Tébessa, une ville inondée jusqu’à la noyade au moindre orage depuis une dizaine d’années au moins, manque paradoxalement d’eau potable. Cette situation, qui perdure, irrite notamment les habitants des quartiers populaires de Zaouïas, Rafana, El-Jazira, El-Mizab, pour ne citer que ceux-là.
Nul n’ignore qu’à Tébessa, les pénuries quasi permanentes d’eau sont à l’origine d’un grand nombre de manifestations de colère qui ont failli tourner à l’émeute populaire. On se rappelle également que le wali de Tébessa, M. Bouguerra, a eu à se pencher personnellement sur le problème de l’alimentation en eau potable et qu’il a tenu pour fautive la direction de l’agence locale de l’Algérienne des eaux de ces pénuries et notamment de la déperdition du peu de ce précieux liquide qui reste dans les conduites, alors que les robinets du citoyen sont désespérément à sec.

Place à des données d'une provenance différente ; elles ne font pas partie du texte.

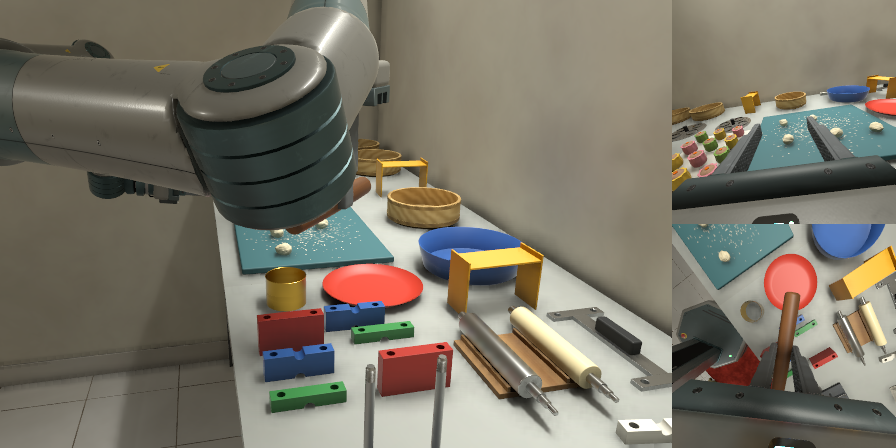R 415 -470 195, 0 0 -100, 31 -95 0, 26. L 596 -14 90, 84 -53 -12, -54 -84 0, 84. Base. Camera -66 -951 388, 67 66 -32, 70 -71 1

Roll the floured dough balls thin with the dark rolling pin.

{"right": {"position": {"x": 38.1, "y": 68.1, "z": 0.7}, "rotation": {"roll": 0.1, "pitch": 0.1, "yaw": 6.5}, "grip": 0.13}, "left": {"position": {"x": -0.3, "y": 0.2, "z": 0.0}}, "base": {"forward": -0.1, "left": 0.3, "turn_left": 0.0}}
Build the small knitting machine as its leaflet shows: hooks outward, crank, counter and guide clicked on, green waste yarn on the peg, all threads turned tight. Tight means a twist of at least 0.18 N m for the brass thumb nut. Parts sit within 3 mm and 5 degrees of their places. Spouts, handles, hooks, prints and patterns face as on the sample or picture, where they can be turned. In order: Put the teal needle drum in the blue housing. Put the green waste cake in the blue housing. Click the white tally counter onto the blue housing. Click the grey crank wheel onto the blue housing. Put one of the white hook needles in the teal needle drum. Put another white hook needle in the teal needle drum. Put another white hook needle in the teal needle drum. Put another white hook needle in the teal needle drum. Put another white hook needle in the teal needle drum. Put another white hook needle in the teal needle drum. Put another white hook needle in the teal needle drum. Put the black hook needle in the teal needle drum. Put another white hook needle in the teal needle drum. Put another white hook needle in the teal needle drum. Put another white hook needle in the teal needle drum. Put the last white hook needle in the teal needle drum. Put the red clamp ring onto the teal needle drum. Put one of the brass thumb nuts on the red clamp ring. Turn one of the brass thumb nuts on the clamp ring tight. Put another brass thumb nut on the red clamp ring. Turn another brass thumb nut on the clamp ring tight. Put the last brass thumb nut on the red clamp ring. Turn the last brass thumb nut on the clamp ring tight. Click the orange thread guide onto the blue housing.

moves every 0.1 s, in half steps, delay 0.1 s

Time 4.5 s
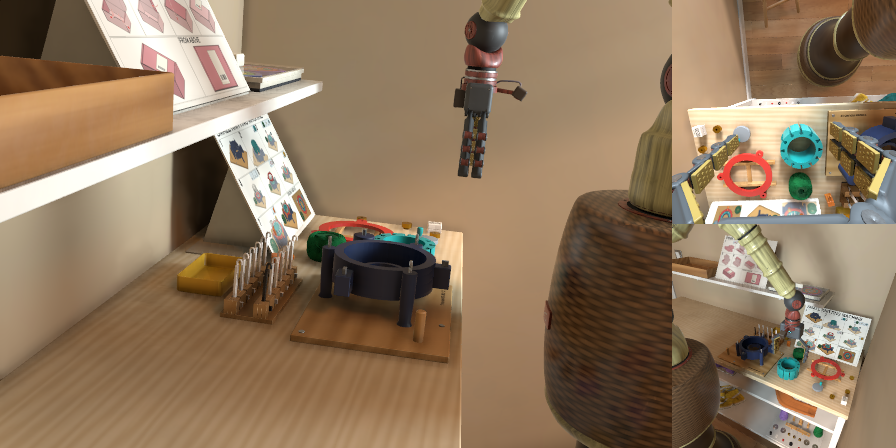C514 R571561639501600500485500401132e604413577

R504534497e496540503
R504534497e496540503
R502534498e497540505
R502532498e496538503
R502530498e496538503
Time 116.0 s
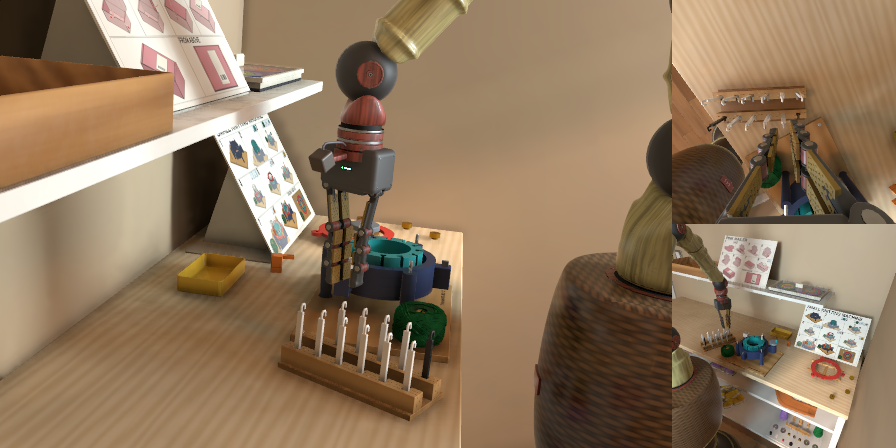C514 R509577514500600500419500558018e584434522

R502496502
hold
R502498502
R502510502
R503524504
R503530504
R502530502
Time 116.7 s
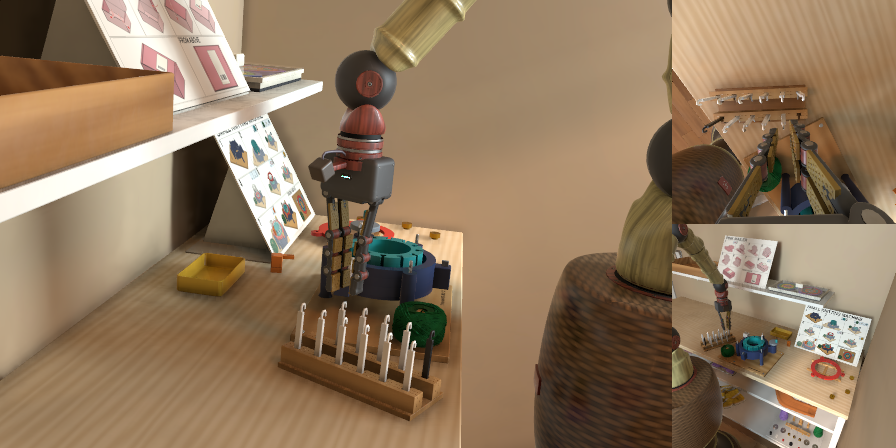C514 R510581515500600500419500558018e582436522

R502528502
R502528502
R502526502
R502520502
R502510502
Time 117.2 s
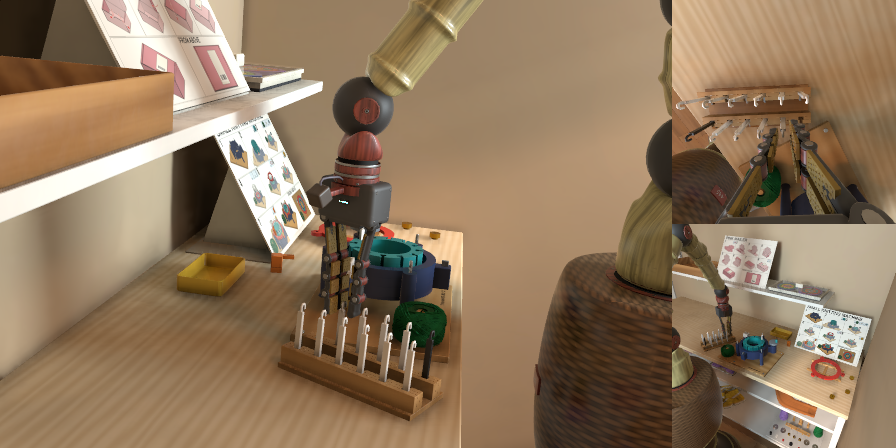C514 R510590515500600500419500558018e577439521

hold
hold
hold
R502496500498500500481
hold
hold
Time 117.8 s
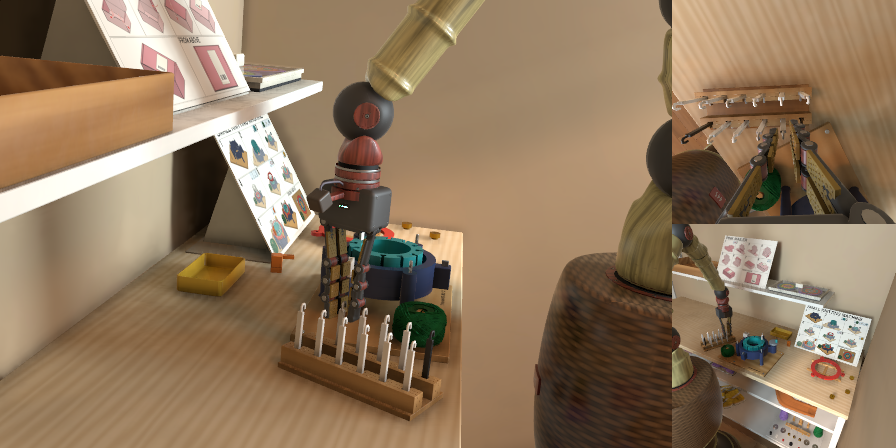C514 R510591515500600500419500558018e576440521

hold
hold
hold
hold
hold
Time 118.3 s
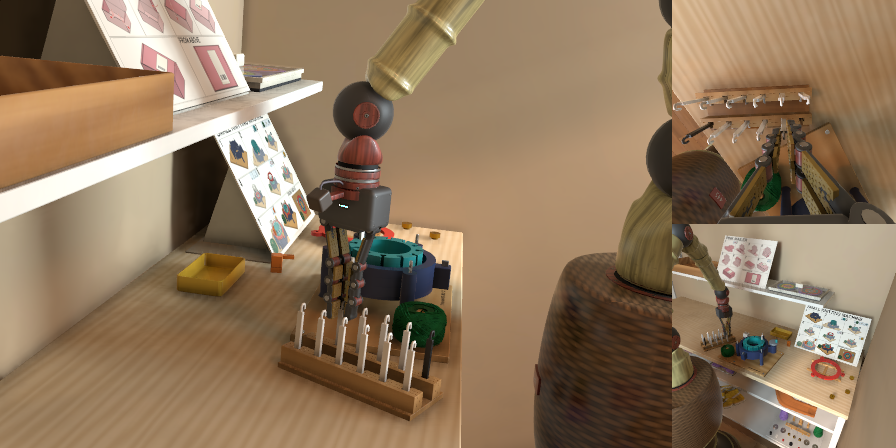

Lors de la visite qu’il a effectuée à Tébessa, fin août dernier, le ministre des Ressources en eau et de l’Environnement, Abdelkader Ouali, a également exprimé son mécontentement devant la situation qui prévaut en matière d’AEP dans cette wilaya.
S’en prenant en termes sibyllins, mais non moins sévères, au premier responsable de l’agence locale de l’ADE, qui assistait à la présentation d’un exposé sur le secteur des ressources en eau dans la wilaya de Tébessa, Abdelkader Ouali a estimé que “la problématique du déficit en alimentation en eau potable ne réside pas dans les ressources en eau mais dans la gestion de ces ressources” et que “ce genre de comportements néfastes ne peut être toléré dans un secteur ayant figuré à titre de priorité dans les différents plans de développement initiés par l’État algérien”. Ironie de la situation, le ministre autant que le wali de Tébessa ne se sont pas aperçus que le fameux exposé sur les moyens à mettre en place pour lutter contre les déperditions d’eau, qu’ils étaient en train d’entendre en ce moment précis, leur était présenté par un cadre du bureau d’études coréen Dongm Yeong Progress, ce qui aurait été normal si la direction de l’ADE ne l’avait pas introduit comme étant l’un de ses propres techniciens, poussant l’outrecuidance jusqu’à lui faire porter une tenue de travail siglée au nom de l’agence. L’instant a été figé sur des photos qui ont été publiées sur les réseaux sociaux et que les internautes n’ont pas manqué de railler, qualifiant, entre autres commentaires désobligeants, les responsables de l’ADE de tricheurs et d’arnaqueurs.
Cette mascarade autant que celle qui a consisté en la mobilisation d’une troupe folklorique dans la pure tradition tébessie, avec un renfort de cavaliers de fantasia armés de fusils pour accueillir le ministre et la délégation qui l’accompagnait le samedi 27 août, font l’objet de toutes les moqueries dans cette ville, où le commun des citoyens ne quémande qu’un peu d’eau chez soi pour se désaltérer et ainsi en finir avec l’achat ruineux des citernes remplies de liquide à la couleur et au goût douteux. Et de regretter que l’audit interne accablant effectué par la zone ADE de Souk-Ahras, en début d’année, met nommément en cause ce responsable dans des supposées malversations.
Ce qui aurait dû, à tout le moins, déclencher une enquête administrative, considère-t-on. Conscients de tous les dépassements dont a pu se rendre coupable ce directeur réfractaire aux lois de la République, ces mêmes citoyens en sont à se demander aujourd’hui s’il faut encore accorder un quelconque crédit aux déclarations de redressement du ministre ou encore de leur wali. Une députée de la wilaya de Tébessa, qui se soulève, elle aussi, contre les agissements de ce dernier, rappelait, la semaine dernière seulement, qu’elle s’était fait le porte-parole de la population auprès des plus hautes instances du pays pour dénoncer cette impunité. En vain. Il y a lieu de signaler que Tébessa dispose de 153 puits d’un débit de 104 000 m3 par jour, de six retenues collinaires et d’un barrage d’une capacité de 4,7 millions de m3, ainsi que de deux périmètres irrigués situés dans les communes de Bir Dhab d’Aïn Zerga (240 ha), et que malgré toutes ces ressources, le déficit en matière d’AEP dans cette wilaya est de l’ordre de 24 000 m3/jour.